– О, нет… Олесю?.. – прошептала потерявшая голос и цвет лица мать.

Отец ничего не сказал, только нахмурил брови и закусил нижнюю губу.

– Вот такие вот вилы в бок, – вздохнул Евгений Фёдорович.

– Постойте! – забасил Захар Платонович. – Ну, это ничего. Может, он жениться собирается на ней? Что ж, она девица ничего себе, самый сок! Я, например, могу парня в этом понять. Послушайте, какую я вам историю про себя расскажу и супругу мою законную Клавдию Семёновну Глухову, урождённую Орехову, как мы впервые встретились.

Клавдия Семёновна, услышав это заявление, встала с места тихонечко и бесшумно вытекла в сени.

Захар Платонович, заметив провожающий его законную супругу взгляд следователя, объяснил:

– Не любит она этой истории. Смущается.

– А-а!

– Ну, слушайте! Был мне двадцать один год. Я только из армии вернулся. Мои сверстники тогда по три года служили. Военное поколение. В смысле, рождённое в военные годы. Как счас помню, дали нам делянку в лесу, на поляне. Вот в этом, в нашем, что за огородом. – Евгений Фёдорович понимающе кивнул. – Я с косой оттуда, значит, возвращаюсь. Сенокос тогда был. Иду усталый, потный. Задумался, по сторонам не смотрю. Потом глаза поднял, глядь, а передо мной по дороге девка молодая идёт! И до того хороша! На голове косыночка белая, из-под неё – коса длинная, жгучая, чёрная, до пояса. Талия тоненькая, попка круглая торчит под подолом.

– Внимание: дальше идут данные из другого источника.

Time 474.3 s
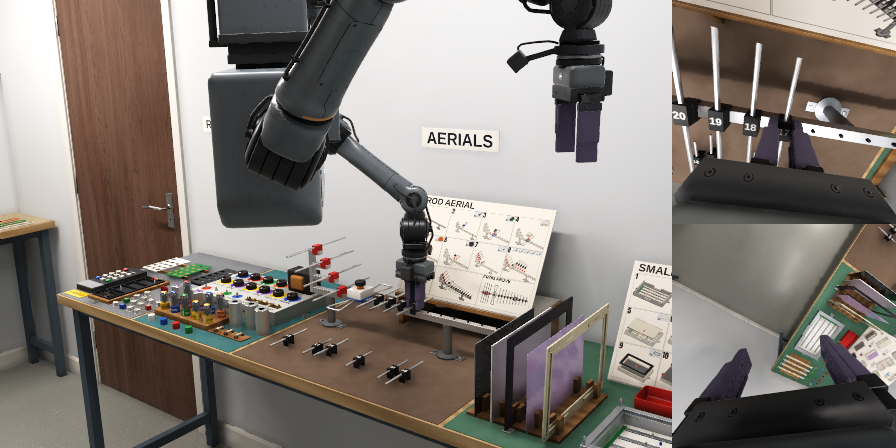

Она обернулась – глазищи чёрные, улыбка лукавая, а в руках баночка с квасом. Как видение! А грудь какая сочная! Я и про усталость свою тотчас забыл. Ум за разум у меня зашёл! Я косу бросил и за нею бегом, она – от меня. Поймал я её за косу. Она не растерялась – протягивает мне баночку квасу. Ну, кто ж откажется в жару, да ещё после такой работы! Я пить, а она опять бежать! Я банку бросил и – за ней. Схватил её и держу. Она мне: «Пусти!» А я ей: «Не пущу!» И так несколько раз. «Моей будешь!» – говорю. Повалил её на папоротник с хвощём и своё дело это сделал. А она не плачет, не кричит, а улыбается, как будто и не понимает вовсе, что с ней происходит. Потом и сама меня ногами обхватила и давай все соки последние из меня выжимать. А как выжала, встала, в платье разорванное завернулась и ушла. Потом пять лет я её забыть не мог, всё искал. Мне бы не нежиться в траве, а расспросить, кто, откуда да как звать. Встретил её потом в посёлке на базаре. Она там с матерью была. Так я на мать не посмотрел, прижал её к груди и говорю: «Выходи за меня!» Она говорит: «Да!» А было ей тогда, в лесу, пятнадцать лет! Как Олеське сейчас. Мне, правда, не тридцать шесть. После уж я узнал, кто такая, чья, откуда. Вот такая история!

– М-да… Вы хотите сказать мне этим рассказом, это у вас семейное – пятнадцатилетних девчонок в траву заваливать?

– По всему выходит, да. Я женился тогда на Клаве-то. Может, и Тимка на Олесе женится?

– Не знаю. От следствия он это дело хотел утаить. Но он оплошал: кувыркался с ней в сене при восьми свидетелях и ещё презервативы оставил в качестве доказательства. И пусть там было темно, и свидетели сами заняты были, но, думаю, ни один из них не засомневается в том, что между Тимофеем и Олесей происходило. Кстати, вашу историю мы, пожалуй, в протокол заносить не будем и в суде о ней промолчим, согласны? Не доставим им такого удовольствия!

Захар Платонович кивнул, тряхнув бородой, и спросил:

– Это что ж, все в нашем сарае были? А мы, выходит, и слыхом ничего не слыхивали?

– Выходит, так.

– Ну и Тимоха! – помотал головой Захар Платонович. – Так зачем же Ванька в сарай к нам залез?

– У вас есть какие-нибудь идеи на этот счёт? – поднял брови Евгений Фёдорович.